Sin embargo, esta idea de rescate no fue asimilada por todos. Gregorio de Nazianzo considera un ultraje espantoso imaginar que la sangre de Cristo fue el pago dado al diablo por la liberación del hombre; De manera diferente, entendió que el Padre aceptó la ofrenda gratuita de Cristo no a petición del diablo, sino porque, en la economía de la salvación, la humanidad debía ser santificada por la humanidad de Dios, para que él pudiera librarnos venciendo el poder del tirano y llevarnos hasta él por la mediación del Hijo.

5.4 La muerte como prestación de satisfacción a Dios

Con Anselmo da Canterbury, tenemos la transición del uso de imágenes o metáforas a la elaboración de una teoría soteriológica de la satisfacción (RYAN, 2020, p. 109-121). Él quiere ofrecer una elucidación racional de los misterios de la fe y responder a los pensadores judíos que encontraron la idea de la encarnación ofensiva para la dignidad e impasibilidad de Dios. De ahí el título de su obra principal: Cur Deus homo? (¿Por qué Dios se hizo hombre?). Su argumento soteriológico se contextualiza en el período feudal, en el que el sometimiento a la voluntad de la autoridad superior era fundamental para el mantenimiento del orden social y, por tanto, en caso de ofensa a la autoridad, se encontraba la satisfacción correspondiente al estatus social del ofendido. Se sitúa en el contexto del sistema penitencial, en el que se prescribían penitencias por pecados específicos con vistas a la satisfacción de la reparación de los pecados. La satisfacción ofrecida por el ofensor a la autoridad y por el pecador a Dios se convirtió en una analogía natural para explicar el sacrificio de Cristo por la redención de la humanidad.

Anselmo presupone la creencia cristiana de que Dios creó a la humanidad para la felicidad eterna, lo que requiere la completa sumisión de la voluntad humana a los planes divinos. Al pecar, todos rechazaron esta sumisión, deshonrando a Dios y, en consecuencia, perturbando el orden del universo. La superación del pecado, por lo tanto, implica la restauración del honor divino y la restauración de la armonía del universo. Para ello hay dos caminos, el castigo divino o el dar satisfacción a Dios. El castigo es una idea inconcebible, ya que contradice el deseo divino de que todos alcancen la bienaventuranza eterna. La provisión de satisfacción por parte del ser humano es imposible, ya que siendo infinita la dignidad de Dios, la ofensa contra él también es infinita y, por tanto, la humanidad es incapaz de cubrir la distancia entre el pecado cometido y el honor ofendido.

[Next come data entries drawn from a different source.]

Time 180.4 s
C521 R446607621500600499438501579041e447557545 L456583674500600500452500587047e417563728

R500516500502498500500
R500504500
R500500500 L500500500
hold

Por justicia y por respeto a la libertad y responsabilidad humanas, Dios no puede ignorar la ofensa y, por tanto, la exigencia de satisfacción. Por misericordia, Dios quiere llevar a cabo su plan de tener a todos con él en la felicidad eterna. La salida del impasse se encuentra en la encarnación de Dios. La prestación de la satisfacción será hecha por alguien que es al mismo tiempo perfecto Dios y perfecto hombre. La deuda la paga uno de la raza humana que, siendo Dios, se presenta como una ofrenda correspondiente al status divino de aquel cuyo honor ha sido ofendido. Dado que la muerte es efecto del pecado, el Hijo eterno de Dios no necesitaba morir, sino que deseaba entregarse libremente a la muerte para satisfacer el honor divino; por este acto extremo de libertad personal y obediencia al Padre, su auto-ofrenda tiene un valor infinito, mayor que todo el pecado de la humanidad. Su muerte da la debida satisfacción a Dios y trae consigo la redención de toda la raza humana.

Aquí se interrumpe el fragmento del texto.